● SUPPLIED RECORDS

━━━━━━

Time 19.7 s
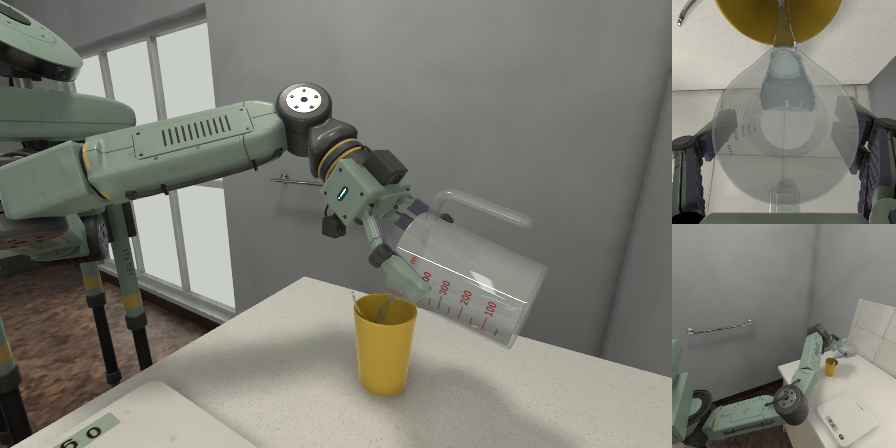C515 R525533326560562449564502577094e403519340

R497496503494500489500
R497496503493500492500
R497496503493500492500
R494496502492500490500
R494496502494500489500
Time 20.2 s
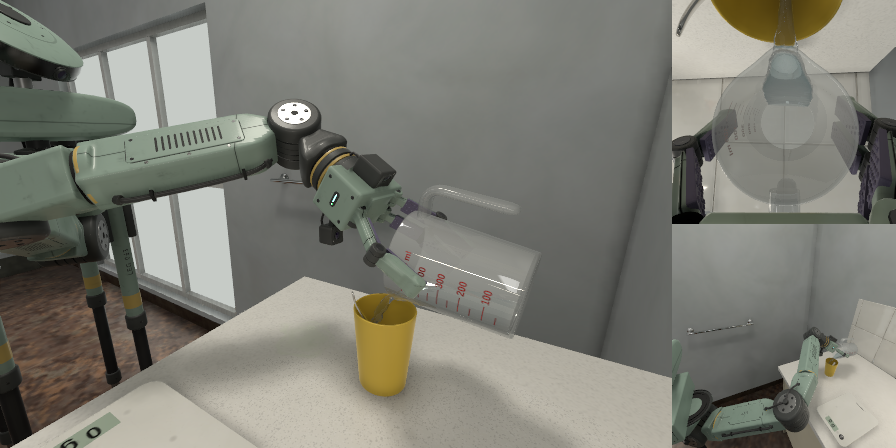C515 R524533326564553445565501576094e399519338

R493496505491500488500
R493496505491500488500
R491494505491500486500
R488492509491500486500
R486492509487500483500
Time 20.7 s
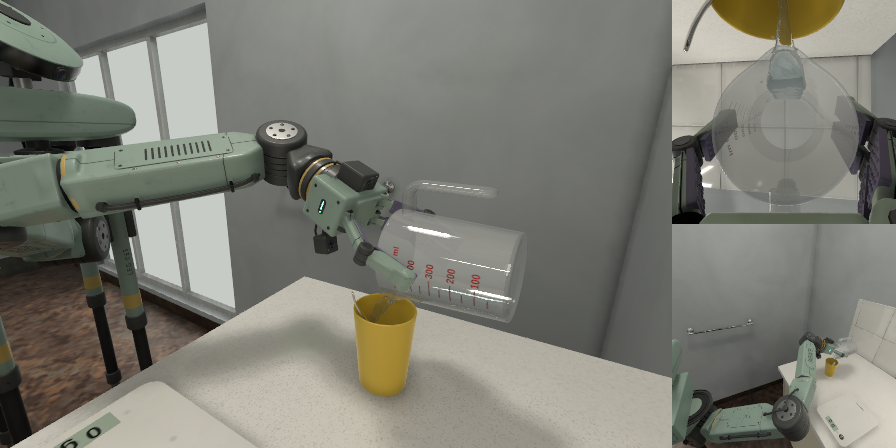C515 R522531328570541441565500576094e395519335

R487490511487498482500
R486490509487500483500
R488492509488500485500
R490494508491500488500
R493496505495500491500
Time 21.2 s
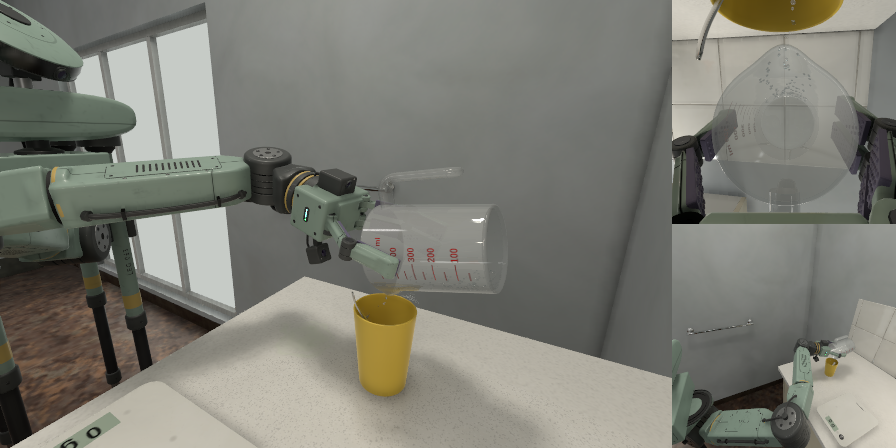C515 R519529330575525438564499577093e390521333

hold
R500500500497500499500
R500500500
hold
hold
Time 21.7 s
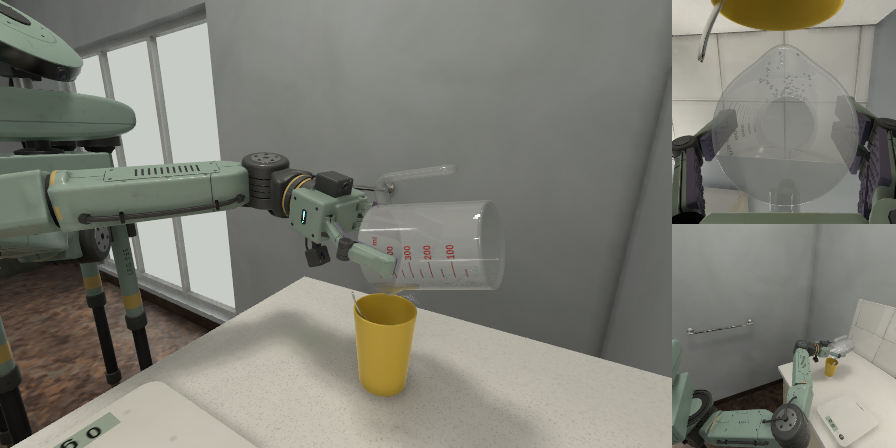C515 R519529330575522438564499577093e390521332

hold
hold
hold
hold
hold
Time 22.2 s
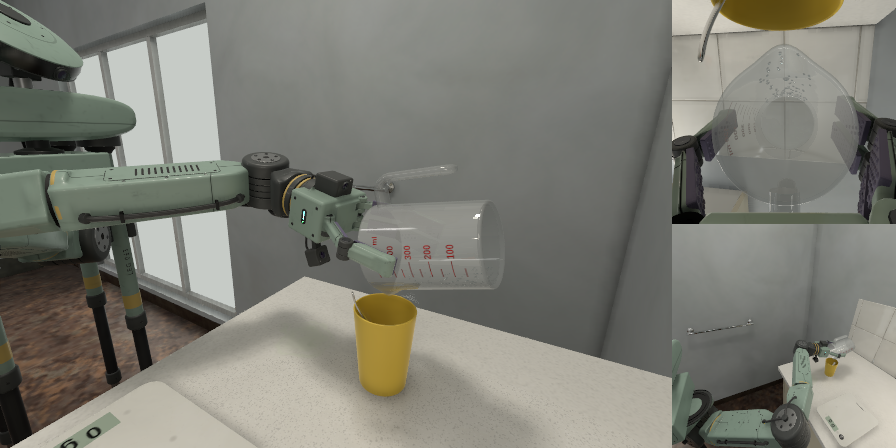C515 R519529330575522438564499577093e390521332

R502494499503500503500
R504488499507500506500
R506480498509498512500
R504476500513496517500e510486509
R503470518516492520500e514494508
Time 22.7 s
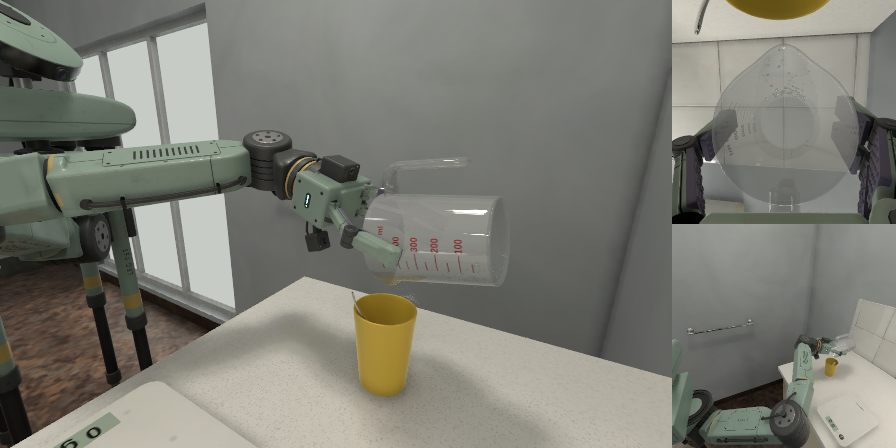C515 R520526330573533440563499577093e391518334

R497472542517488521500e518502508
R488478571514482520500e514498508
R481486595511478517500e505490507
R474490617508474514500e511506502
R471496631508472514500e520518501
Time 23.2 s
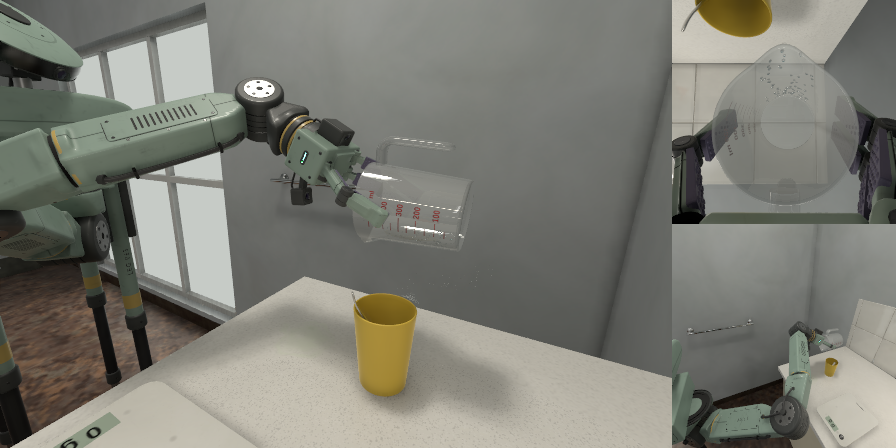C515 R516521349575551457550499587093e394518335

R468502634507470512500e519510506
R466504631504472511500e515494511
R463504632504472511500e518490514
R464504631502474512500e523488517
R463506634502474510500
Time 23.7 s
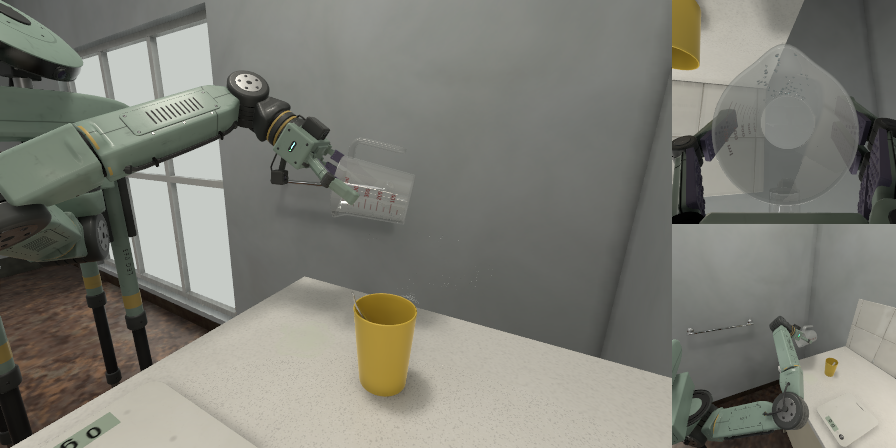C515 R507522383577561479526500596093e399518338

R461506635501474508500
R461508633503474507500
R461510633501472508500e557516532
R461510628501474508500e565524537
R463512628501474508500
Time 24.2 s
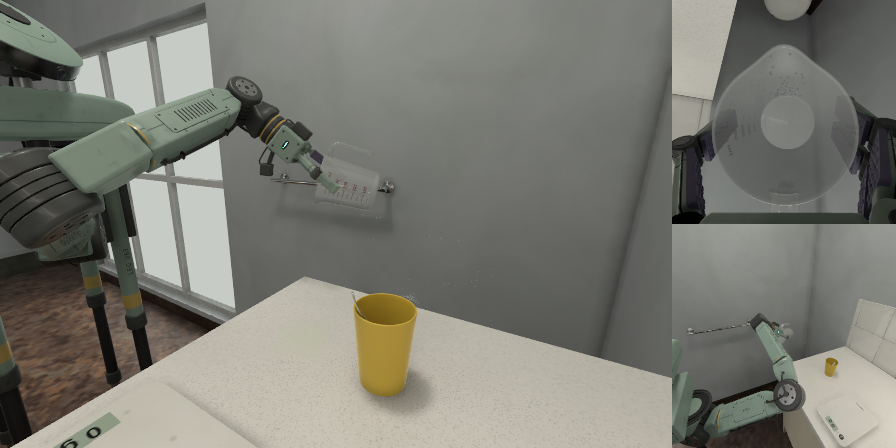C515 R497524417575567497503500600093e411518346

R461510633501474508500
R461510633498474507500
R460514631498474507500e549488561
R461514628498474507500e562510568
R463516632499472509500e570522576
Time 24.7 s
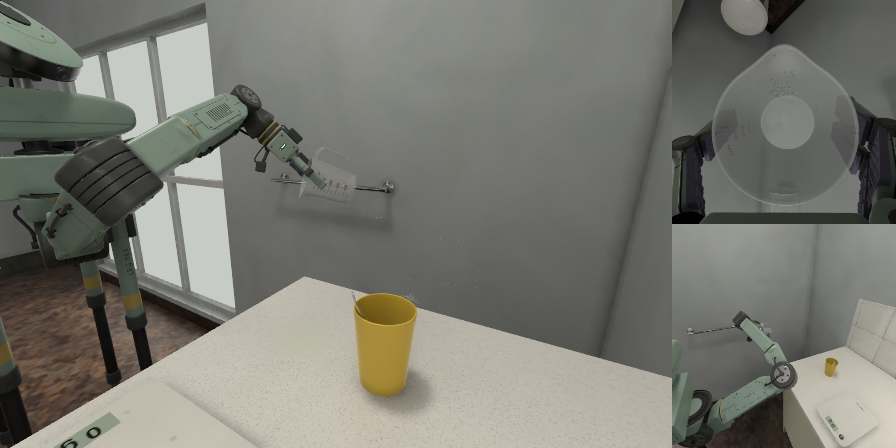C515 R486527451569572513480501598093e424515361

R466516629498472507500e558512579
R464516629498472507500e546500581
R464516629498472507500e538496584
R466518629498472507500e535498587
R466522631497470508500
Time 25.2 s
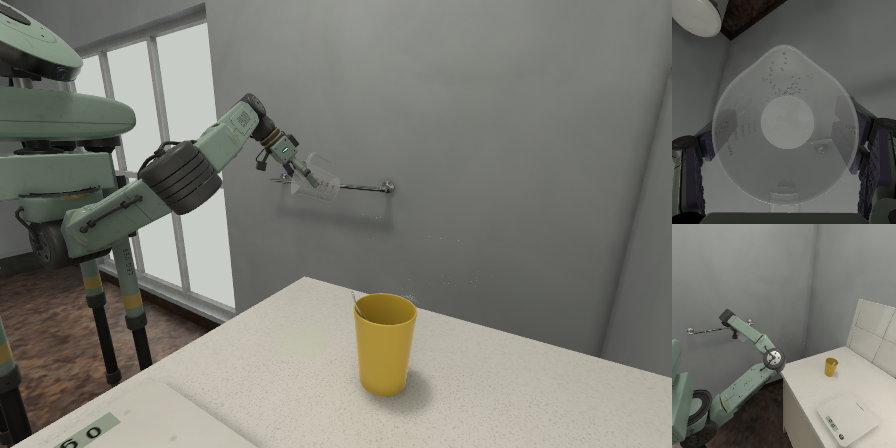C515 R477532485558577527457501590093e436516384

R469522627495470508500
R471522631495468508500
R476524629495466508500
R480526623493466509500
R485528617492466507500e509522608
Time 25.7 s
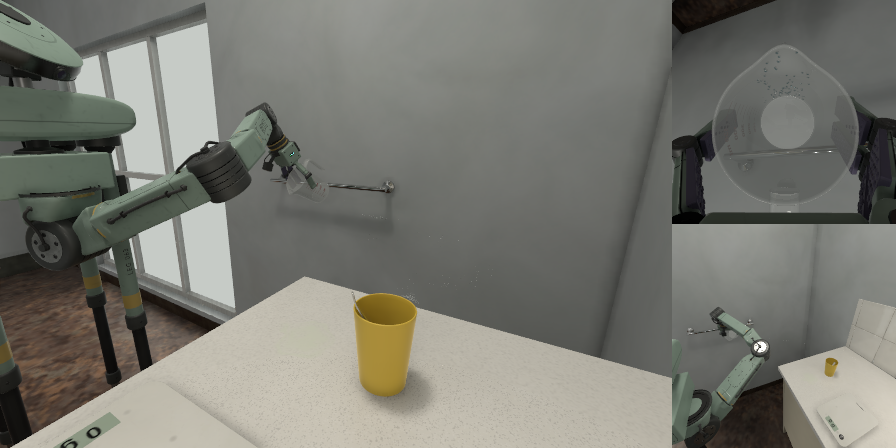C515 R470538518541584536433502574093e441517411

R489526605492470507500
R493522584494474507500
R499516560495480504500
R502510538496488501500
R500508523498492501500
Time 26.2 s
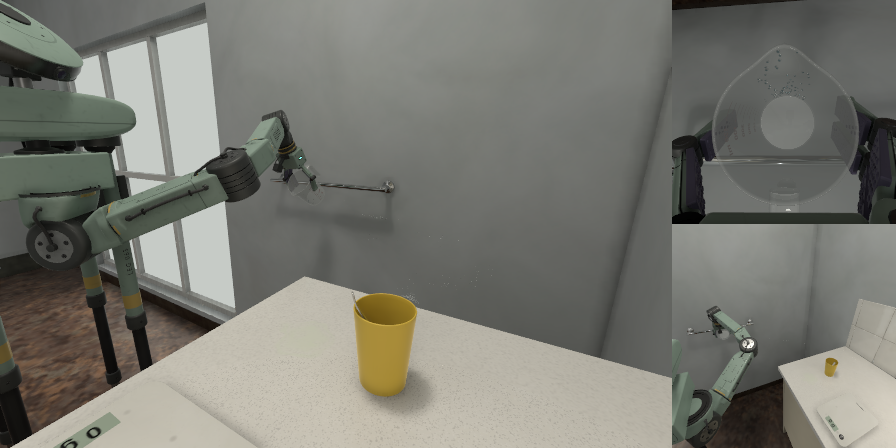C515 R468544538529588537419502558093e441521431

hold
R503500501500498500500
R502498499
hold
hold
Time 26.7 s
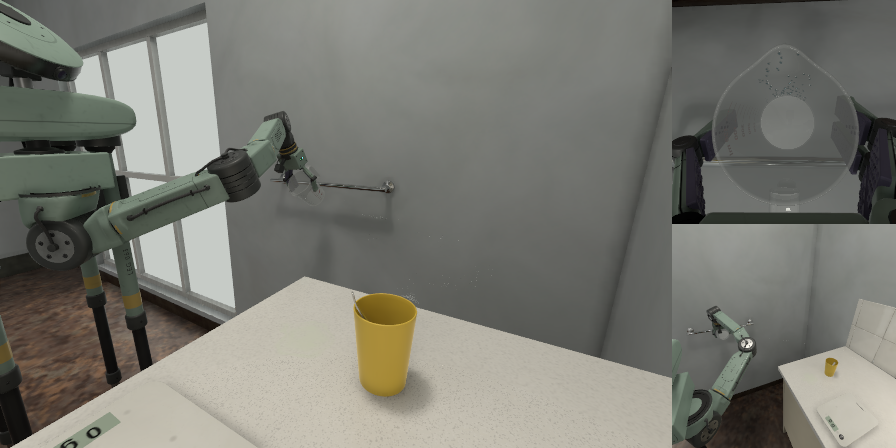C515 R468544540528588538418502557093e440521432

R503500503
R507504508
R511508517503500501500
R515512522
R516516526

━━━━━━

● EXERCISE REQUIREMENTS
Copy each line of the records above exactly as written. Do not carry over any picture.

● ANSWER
Time 19.7 s
C515 R525533326560562449564502577094e403519340

R497496503494500489500
R497496503493500492500
R497496503493500492500
R494496502492500490500
R494496502494500489500
Time 20.2 s
C515 R524533326564553445565501576094e399519338

R493496505491500488500
R493496505491500488500
R491494505491500486500
R488492509491500486500
R486492509487500483500
Time 20.7 s
C515 R522531328570541441565500576094e395519335

R487490511487498482500
R486490509487500483500
R488492509488500485500
R490494508491500488500
R493496505495500491500
Time 21.2 s
C515 R519529330575525438564499577093e390521333

hold
R500500500497500499500
R500500500
hold
hold
Time 21.7 s
C515 R519529330575522438564499577093e390521332

hold
hold
hold
hold
hold
Time 22.2 s
C515 R519529330575522438564499577093e390521332

R502494499503500503500
R504488499507500506500
R506480498509498512500
R504476500513496517500e510486509
R503470518516492520500e514494508
Time 22.7 s
C515 R520526330573533440563499577093e391518334

R497472542517488521500e518502508
R488478571514482520500e514498508
R481486595511478517500e505490507
R474490617508474514500e511506502
R471496631508472514500e520518501
Time 23.2 s
C515 R516521349575551457550499587093e394518335

R468502634507470512500e519510506
R466504631504472511500e515494511
R463504632504472511500e518490514
R464504631502474512500e523488517
R463506634502474510500
Time 23.7 s
C515 R507522383577561479526500596093e399518338

R461506635501474508500
R461508633503474507500
R461510633501472508500e557516532
R461510628501474508500e565524537
R463512628501474508500
Time 24.2 s
C515 R497524417575567497503500600093e411518346

R461510633501474508500
R461510633498474507500
R460514631498474507500e549488561
R461514628498474507500e562510568
R463516632499472509500e570522576
Time 24.7 s
C515 R486527451569572513480501598093e424515361

R466516629498472507500e558512579
R464516629498472507500e546500581
R464516629498472507500e538496584
R466518629498472507500e535498587
R466522631497470508500
Time 25.2 s
C515 R477532485558577527457501590093e436516384

R469522627495470508500
R471522631495468508500
R476524629495466508500
R480526623493466509500
R485528617492466507500e509522608
Time 25.7 s
C515 R470538518541584536433502574093e441517411

R489526605492470507500
R493522584494474507500
R499516560495480504500
R502510538496488501500
R500508523498492501500
Time 26.2 s
C515 R468544538529588537419502558093e441521431

hold
R503500501500498500500
R502498499
hold
hold
Time 26.7 s
C515 R468544540528588538418502557093e440521432

R503500503
R507504508
R511508517503500501500
R515512522
R516516526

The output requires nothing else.